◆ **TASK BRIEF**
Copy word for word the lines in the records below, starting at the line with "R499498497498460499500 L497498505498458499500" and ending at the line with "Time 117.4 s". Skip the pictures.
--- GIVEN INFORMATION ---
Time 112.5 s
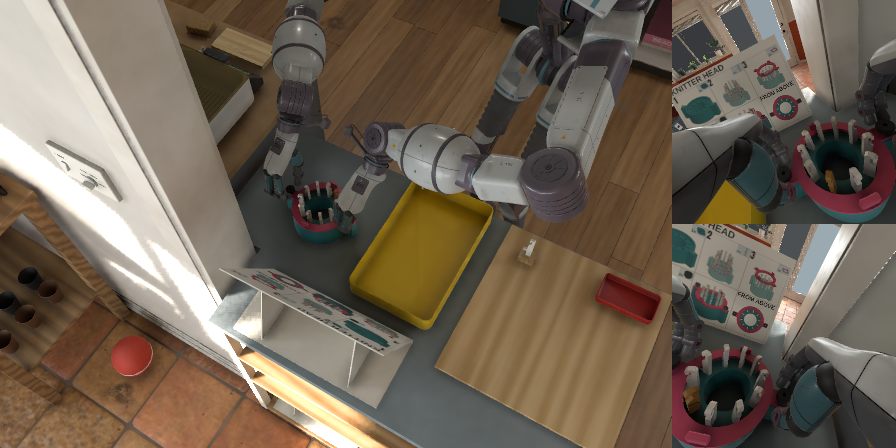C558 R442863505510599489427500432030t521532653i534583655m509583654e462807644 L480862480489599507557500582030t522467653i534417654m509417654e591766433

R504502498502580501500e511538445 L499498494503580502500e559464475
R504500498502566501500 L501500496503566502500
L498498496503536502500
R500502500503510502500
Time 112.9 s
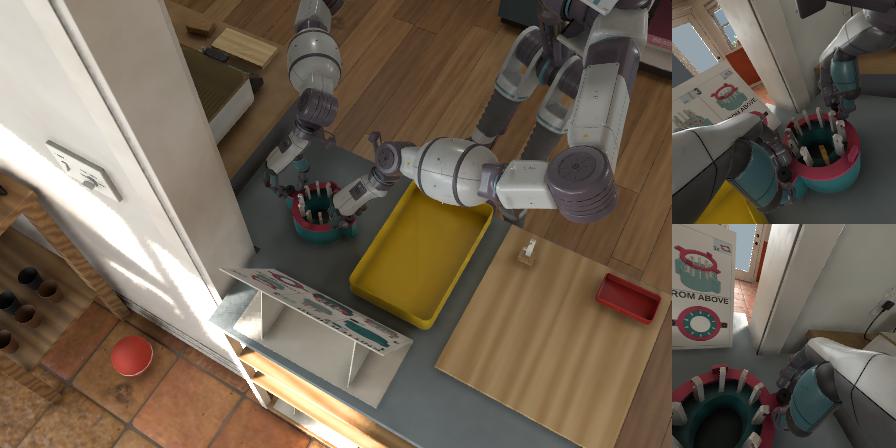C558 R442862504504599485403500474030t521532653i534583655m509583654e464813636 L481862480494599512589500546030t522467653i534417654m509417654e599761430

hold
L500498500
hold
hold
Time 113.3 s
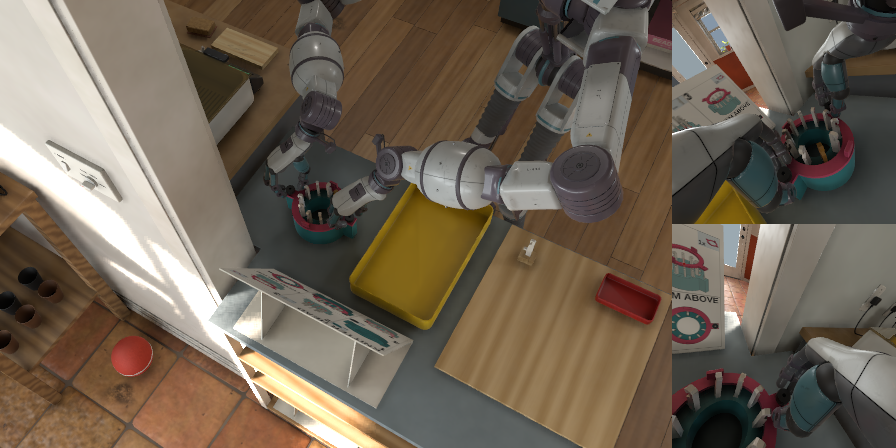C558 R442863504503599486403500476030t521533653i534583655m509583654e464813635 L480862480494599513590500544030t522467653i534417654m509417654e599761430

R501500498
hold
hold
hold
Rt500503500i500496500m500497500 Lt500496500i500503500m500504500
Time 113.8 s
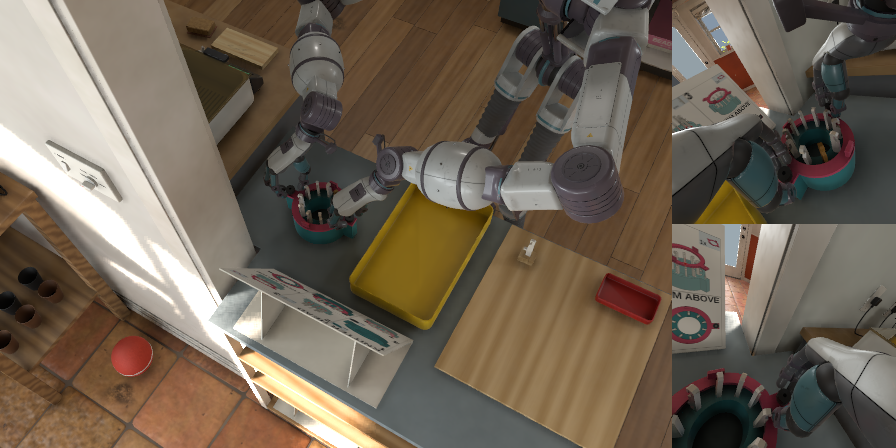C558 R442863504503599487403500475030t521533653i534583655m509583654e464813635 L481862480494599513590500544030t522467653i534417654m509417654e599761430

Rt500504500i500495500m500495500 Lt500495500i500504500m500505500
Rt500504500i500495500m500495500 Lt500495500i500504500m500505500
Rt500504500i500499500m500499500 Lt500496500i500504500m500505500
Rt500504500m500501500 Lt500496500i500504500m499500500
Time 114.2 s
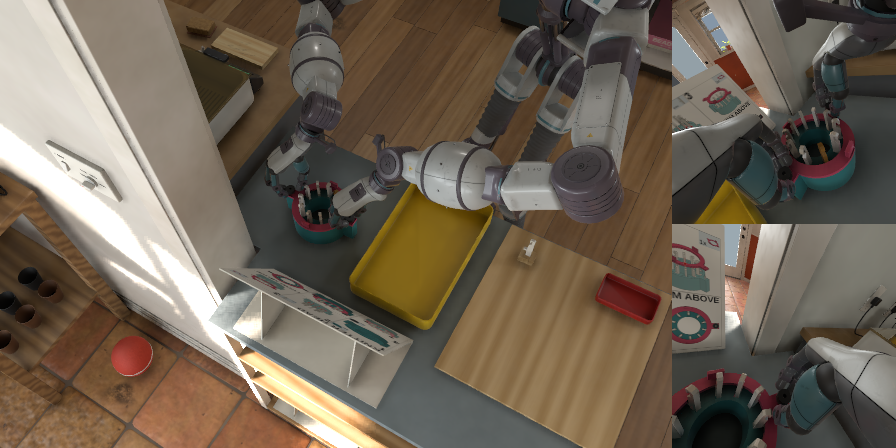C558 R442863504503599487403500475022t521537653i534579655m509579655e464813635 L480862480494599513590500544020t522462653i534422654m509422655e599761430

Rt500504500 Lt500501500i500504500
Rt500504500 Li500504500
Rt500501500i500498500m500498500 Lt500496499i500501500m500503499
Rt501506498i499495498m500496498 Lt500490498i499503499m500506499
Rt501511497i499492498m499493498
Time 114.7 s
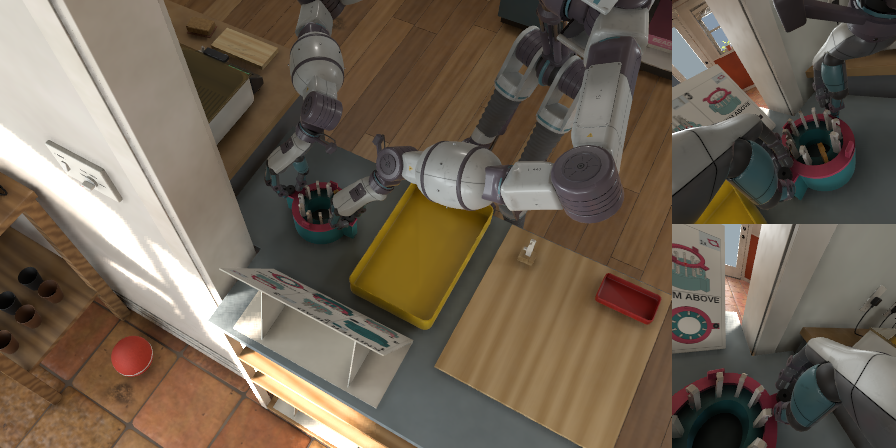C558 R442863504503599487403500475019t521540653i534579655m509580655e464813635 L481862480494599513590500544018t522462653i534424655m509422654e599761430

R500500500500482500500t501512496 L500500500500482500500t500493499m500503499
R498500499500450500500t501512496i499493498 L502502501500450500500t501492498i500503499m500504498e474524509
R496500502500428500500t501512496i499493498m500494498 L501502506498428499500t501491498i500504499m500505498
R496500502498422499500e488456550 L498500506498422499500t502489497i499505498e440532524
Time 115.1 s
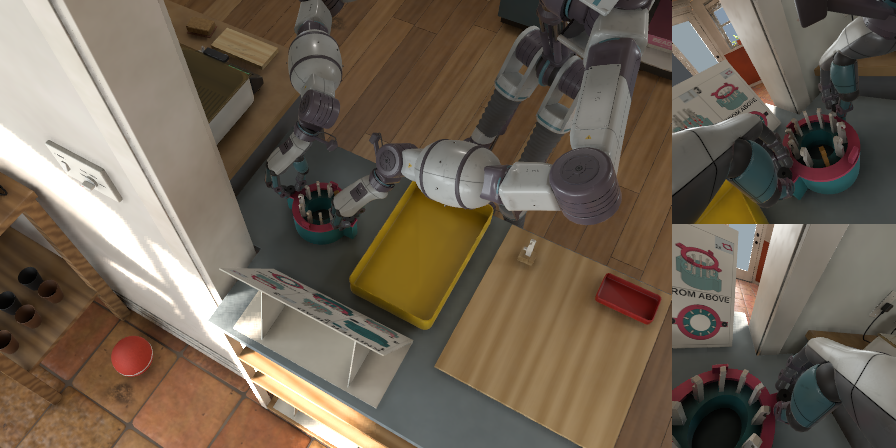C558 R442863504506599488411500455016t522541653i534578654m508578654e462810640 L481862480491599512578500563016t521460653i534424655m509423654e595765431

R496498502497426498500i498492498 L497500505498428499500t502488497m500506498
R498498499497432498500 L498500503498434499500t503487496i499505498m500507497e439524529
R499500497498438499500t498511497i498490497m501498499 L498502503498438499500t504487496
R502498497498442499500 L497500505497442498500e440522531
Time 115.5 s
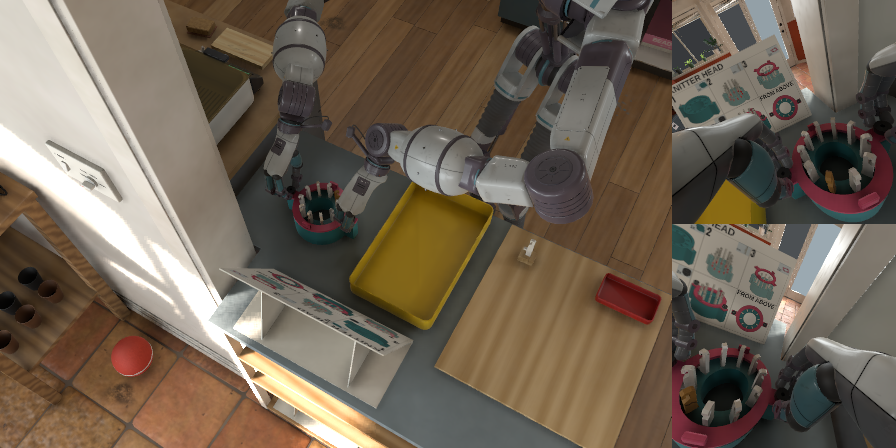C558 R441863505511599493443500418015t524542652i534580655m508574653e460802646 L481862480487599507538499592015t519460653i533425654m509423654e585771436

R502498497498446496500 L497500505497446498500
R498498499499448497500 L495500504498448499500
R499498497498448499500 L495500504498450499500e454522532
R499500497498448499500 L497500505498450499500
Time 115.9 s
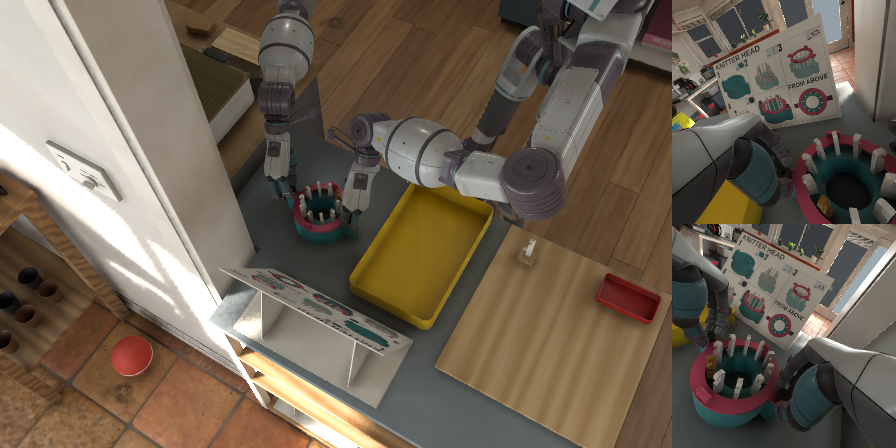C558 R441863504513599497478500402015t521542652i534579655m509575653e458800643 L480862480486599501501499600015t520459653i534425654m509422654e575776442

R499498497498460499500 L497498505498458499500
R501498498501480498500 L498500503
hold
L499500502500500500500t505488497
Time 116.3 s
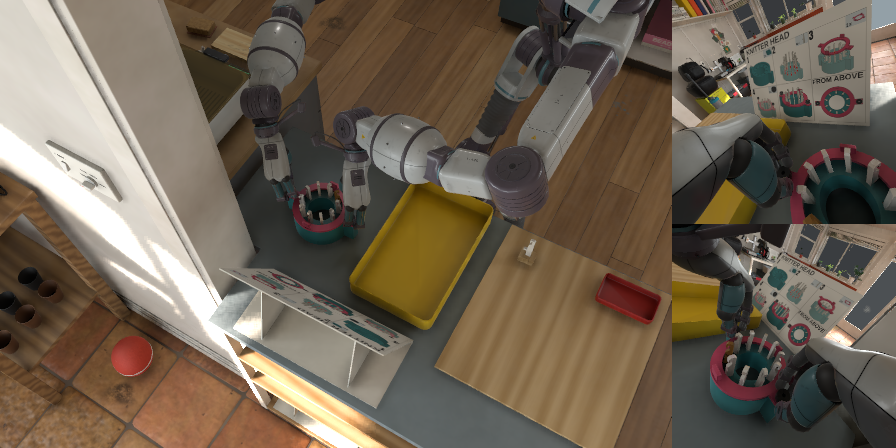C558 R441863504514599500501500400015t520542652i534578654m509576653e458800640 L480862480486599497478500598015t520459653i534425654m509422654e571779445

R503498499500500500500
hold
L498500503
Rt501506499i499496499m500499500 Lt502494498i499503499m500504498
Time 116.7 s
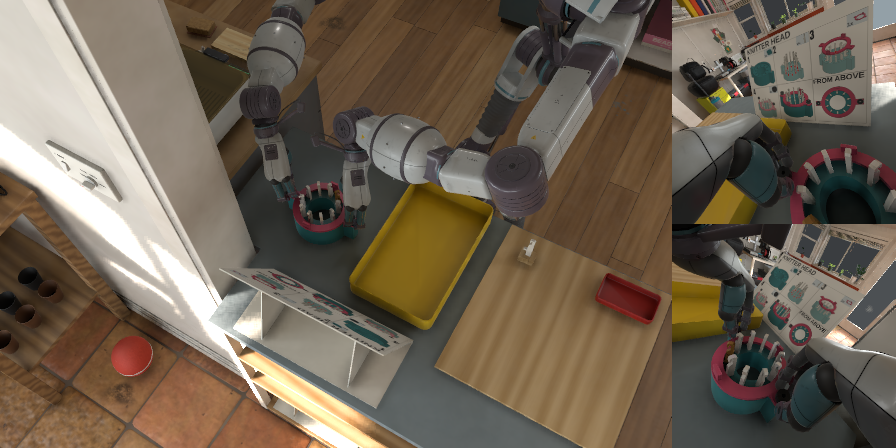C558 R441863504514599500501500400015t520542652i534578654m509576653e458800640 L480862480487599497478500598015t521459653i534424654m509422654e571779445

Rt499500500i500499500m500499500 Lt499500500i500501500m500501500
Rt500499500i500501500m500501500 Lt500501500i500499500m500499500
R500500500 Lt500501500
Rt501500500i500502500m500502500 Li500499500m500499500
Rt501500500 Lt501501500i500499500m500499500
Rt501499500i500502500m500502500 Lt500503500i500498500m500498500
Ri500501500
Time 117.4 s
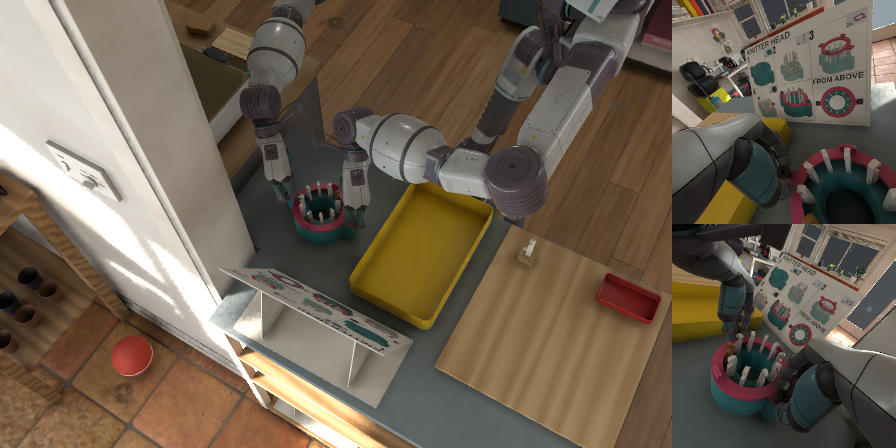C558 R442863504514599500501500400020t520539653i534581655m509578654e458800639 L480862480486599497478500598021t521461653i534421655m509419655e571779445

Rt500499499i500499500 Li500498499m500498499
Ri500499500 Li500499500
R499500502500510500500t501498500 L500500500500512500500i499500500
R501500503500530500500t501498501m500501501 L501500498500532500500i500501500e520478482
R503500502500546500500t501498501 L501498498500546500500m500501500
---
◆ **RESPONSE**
R499498497498460499500 L497498505498458499500
R501498498501480498500 L498500503
hold
L499500502500500500500t505488497
Time 116.3 s
C558 R441863504514599500501500400015t520542652i534578654m509576653e458800640 L480862480486599497478500598015t520459653i534425654m509422654e571779445

R503498499500500500500
hold
L498500503
Rt501506499i499496499m500499500 Lt502494498i499503499m500504498
Time 116.7 s
C558 R441863504514599500501500400015t520542652i534578654m509576653e458800640 L480862480487599497478500598015t521459653i534424654m509422654e571779445

Rt499500500i500499500m500499500 Lt499500500i500501500m500501500
Rt500499500i500501500m500501500 Lt500501500i500499500m500499500
R500500500 Lt500501500
Rt501500500i500502500m500502500 Li500499500m500499500
Rt501500500 Lt501501500i500499500m500499500
Rt501499500i500502500m500502500 Lt500503500i500498500m500498500
Ri500501500
Time 117.4 s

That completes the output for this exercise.